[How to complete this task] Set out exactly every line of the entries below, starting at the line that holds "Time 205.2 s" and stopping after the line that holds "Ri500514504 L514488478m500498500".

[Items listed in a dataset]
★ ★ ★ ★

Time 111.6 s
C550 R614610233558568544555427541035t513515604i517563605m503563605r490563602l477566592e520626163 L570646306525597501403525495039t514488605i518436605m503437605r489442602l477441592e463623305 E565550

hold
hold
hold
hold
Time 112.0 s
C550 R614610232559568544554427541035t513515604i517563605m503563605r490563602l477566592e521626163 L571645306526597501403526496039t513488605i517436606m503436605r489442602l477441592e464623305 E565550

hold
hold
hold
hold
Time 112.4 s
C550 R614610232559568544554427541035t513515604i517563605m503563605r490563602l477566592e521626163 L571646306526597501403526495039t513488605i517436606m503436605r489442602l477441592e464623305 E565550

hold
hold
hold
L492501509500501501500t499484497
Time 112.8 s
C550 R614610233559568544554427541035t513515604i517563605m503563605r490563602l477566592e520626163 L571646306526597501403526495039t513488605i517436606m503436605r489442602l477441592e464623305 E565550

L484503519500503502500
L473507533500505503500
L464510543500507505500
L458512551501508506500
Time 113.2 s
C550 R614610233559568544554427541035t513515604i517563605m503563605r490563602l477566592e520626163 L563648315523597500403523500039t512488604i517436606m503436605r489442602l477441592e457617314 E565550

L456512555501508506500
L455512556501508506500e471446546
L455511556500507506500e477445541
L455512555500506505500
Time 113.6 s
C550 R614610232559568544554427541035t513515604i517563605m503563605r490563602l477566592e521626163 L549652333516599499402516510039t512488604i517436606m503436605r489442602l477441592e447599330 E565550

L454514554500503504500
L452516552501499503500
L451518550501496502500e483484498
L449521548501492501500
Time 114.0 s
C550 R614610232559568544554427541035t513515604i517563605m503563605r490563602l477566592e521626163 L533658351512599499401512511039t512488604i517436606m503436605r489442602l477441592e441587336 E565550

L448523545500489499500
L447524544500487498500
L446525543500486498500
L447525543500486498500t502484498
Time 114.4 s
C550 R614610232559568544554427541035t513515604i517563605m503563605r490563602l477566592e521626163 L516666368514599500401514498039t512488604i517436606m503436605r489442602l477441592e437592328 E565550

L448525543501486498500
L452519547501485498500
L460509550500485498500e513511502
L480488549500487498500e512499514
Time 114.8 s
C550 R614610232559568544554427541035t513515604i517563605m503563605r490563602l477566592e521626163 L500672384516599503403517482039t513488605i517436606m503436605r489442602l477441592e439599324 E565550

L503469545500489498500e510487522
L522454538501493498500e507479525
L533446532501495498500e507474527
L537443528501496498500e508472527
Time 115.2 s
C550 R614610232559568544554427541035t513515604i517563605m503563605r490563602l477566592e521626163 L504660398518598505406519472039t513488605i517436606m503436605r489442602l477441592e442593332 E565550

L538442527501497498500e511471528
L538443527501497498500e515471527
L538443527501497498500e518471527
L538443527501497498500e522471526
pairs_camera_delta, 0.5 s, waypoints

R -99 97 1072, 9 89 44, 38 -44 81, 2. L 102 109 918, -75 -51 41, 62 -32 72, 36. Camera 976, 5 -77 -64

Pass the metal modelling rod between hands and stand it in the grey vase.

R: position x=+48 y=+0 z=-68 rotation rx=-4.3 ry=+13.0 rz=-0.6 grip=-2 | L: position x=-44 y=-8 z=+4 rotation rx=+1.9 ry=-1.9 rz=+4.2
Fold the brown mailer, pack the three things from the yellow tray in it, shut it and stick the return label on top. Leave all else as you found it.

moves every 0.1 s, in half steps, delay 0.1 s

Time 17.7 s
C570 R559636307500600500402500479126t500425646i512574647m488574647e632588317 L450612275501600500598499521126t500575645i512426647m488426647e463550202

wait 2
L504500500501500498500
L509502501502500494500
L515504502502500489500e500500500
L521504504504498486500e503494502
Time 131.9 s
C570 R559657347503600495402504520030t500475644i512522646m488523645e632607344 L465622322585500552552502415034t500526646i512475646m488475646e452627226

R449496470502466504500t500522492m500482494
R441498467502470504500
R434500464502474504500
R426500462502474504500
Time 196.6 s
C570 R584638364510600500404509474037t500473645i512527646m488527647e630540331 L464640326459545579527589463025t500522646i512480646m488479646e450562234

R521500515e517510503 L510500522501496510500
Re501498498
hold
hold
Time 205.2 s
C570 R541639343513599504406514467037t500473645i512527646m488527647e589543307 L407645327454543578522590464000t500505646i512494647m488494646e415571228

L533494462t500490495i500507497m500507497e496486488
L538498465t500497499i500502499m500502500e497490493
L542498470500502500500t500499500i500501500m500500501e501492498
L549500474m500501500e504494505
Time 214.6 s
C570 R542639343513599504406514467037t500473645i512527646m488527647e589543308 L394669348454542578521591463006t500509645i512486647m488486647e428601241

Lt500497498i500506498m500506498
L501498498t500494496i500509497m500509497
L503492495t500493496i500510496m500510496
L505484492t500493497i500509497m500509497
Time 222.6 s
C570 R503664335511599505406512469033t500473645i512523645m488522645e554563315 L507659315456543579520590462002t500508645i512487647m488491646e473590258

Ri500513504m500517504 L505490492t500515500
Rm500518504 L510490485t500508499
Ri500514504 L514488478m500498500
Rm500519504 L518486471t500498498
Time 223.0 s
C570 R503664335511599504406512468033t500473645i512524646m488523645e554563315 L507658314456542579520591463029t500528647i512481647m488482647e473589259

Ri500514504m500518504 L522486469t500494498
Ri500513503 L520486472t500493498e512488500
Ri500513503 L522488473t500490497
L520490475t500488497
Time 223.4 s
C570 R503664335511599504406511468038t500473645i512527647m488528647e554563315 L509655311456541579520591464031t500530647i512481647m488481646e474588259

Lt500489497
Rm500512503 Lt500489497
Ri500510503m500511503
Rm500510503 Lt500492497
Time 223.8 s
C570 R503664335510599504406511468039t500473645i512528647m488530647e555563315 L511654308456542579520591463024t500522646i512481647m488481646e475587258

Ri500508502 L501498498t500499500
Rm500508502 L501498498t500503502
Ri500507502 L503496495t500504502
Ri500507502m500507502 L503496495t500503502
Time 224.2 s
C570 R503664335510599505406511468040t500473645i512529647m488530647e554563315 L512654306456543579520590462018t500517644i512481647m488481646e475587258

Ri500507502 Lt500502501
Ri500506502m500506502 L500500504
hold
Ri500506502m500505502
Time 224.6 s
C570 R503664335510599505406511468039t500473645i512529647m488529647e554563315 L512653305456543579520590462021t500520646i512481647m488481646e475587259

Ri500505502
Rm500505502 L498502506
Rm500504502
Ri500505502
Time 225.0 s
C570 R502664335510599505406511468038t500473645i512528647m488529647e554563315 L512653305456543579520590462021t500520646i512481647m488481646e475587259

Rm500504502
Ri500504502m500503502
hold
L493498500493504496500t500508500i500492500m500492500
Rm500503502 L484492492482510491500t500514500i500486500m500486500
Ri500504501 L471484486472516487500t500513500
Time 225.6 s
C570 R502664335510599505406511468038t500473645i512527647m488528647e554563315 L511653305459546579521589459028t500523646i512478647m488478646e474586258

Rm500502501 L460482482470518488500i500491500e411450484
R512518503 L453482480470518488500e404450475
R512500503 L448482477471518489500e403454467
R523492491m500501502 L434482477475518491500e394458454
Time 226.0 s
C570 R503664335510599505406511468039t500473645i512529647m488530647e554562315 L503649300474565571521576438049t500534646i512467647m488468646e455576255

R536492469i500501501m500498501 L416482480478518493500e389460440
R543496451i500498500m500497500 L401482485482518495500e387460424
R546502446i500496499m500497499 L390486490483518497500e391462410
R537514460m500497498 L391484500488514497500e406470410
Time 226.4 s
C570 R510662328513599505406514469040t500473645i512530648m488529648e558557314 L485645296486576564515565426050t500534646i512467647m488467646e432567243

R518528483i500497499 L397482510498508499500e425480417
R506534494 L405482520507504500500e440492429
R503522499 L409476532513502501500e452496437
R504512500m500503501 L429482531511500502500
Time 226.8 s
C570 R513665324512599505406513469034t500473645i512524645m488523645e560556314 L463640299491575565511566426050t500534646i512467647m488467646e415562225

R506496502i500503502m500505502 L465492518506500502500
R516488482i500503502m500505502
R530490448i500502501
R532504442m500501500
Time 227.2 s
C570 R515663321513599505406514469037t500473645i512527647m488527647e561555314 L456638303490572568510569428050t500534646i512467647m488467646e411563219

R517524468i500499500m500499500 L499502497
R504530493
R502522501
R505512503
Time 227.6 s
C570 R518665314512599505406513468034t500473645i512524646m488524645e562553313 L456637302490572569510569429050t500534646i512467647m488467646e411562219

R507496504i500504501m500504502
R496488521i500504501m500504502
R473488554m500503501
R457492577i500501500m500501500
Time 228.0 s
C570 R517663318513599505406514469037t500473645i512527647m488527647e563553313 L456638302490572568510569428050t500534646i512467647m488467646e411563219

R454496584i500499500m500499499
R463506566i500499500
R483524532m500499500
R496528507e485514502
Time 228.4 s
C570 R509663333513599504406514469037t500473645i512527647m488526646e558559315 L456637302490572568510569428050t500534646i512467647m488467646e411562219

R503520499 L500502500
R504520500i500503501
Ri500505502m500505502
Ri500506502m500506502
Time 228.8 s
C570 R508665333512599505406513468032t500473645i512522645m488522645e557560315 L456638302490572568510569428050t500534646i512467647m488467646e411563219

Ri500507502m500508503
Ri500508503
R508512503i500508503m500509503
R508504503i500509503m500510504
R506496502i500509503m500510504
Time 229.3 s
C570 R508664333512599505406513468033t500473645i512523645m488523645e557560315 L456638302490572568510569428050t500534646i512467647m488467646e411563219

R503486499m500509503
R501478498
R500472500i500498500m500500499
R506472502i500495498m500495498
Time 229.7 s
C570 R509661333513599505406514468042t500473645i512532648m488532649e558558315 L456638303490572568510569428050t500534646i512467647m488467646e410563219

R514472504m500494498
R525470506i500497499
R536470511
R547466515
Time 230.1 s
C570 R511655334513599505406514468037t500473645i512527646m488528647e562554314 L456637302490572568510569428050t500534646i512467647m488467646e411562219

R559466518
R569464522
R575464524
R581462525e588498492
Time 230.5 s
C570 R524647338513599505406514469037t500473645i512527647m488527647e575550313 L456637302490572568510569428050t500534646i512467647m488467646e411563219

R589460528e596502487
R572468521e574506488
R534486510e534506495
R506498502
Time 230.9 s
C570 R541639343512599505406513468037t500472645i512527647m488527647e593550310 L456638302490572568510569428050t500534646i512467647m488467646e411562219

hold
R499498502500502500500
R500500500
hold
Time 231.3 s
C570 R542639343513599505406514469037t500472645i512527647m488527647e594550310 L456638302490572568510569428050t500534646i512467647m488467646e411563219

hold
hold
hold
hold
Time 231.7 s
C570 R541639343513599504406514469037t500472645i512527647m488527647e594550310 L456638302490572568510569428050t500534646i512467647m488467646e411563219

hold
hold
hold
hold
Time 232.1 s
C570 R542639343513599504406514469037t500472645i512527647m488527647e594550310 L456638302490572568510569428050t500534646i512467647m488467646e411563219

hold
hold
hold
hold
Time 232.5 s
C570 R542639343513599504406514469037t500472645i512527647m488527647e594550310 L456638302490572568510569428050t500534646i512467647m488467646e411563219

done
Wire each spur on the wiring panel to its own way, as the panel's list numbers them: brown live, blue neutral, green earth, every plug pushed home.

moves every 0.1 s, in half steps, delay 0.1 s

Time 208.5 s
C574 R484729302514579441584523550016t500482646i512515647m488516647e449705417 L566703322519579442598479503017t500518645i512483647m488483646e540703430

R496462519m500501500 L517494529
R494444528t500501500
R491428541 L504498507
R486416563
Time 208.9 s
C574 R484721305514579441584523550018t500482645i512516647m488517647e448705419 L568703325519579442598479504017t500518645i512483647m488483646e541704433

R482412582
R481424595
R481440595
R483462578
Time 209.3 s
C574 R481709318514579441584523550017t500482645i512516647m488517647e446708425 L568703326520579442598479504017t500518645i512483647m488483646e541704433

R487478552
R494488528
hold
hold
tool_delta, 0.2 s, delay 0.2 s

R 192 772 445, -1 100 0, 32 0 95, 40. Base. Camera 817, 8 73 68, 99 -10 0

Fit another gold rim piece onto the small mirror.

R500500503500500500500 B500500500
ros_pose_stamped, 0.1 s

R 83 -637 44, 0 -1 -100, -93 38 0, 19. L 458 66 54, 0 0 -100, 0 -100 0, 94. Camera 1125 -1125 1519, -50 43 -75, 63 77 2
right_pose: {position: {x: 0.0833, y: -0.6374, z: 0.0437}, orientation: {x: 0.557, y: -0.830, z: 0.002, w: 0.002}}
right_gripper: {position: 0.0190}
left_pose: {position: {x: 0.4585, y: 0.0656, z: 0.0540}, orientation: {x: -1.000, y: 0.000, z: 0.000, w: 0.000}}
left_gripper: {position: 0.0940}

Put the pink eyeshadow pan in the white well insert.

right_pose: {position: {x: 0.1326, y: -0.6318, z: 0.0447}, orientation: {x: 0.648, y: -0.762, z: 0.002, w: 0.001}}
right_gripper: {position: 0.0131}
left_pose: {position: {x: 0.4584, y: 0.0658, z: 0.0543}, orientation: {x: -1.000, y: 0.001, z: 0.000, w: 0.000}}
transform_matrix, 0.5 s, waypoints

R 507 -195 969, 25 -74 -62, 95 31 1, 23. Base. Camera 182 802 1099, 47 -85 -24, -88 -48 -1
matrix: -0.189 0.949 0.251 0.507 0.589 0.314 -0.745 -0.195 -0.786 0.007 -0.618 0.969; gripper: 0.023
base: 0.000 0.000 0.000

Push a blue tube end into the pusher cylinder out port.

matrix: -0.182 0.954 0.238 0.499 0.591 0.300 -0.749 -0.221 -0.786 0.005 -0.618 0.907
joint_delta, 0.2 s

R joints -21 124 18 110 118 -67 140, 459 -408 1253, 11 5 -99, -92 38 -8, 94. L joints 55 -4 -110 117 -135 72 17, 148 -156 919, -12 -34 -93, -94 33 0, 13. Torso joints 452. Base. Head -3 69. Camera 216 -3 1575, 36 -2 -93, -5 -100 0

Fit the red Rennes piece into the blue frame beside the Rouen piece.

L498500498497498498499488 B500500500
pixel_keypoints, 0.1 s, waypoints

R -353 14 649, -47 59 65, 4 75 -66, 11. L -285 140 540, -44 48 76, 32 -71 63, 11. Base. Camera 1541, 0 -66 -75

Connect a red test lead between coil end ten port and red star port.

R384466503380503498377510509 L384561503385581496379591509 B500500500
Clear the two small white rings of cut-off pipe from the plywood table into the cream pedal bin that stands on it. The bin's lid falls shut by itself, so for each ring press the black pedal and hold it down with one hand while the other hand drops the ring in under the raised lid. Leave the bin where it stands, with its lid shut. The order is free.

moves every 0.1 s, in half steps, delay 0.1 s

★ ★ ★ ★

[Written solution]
Time 205.2 s
C570 R541639343513599504406514467037t500473645i512527646m488527647e589543307 L407645327454543578522590464000t500505646i512494647m488494646e415571228

L533494462t500490495i500507497m500507497e496486488
L538498465t500497499i500502499m500502500e497490493
L542498470500502500500t500499500i500501500m500500501e501492498
L549500474m500501500e504494505
Time 214.6 s
C570 R542639343513599504406514467037t500473645i512527646m488527647e589543308 L394669348454542578521591463006t500509645i512486647m488486647e428601241

Lt500497498i500506498m500506498
L501498498t500494496i500509497m500509497
L503492495t500493496i500510496m500510496
L505484492t500493497i500509497m500509497
Time 222.6 s
C570 R503664335511599505406512469033t500473645i512523645m488522645e554563315 L507659315456543579520590462002t500508645i512487647m488491646e473590258

Ri500513504m500517504 L505490492t500515500
Rm500518504 L510490485t500508499
Ri500514504 L514488478m500498500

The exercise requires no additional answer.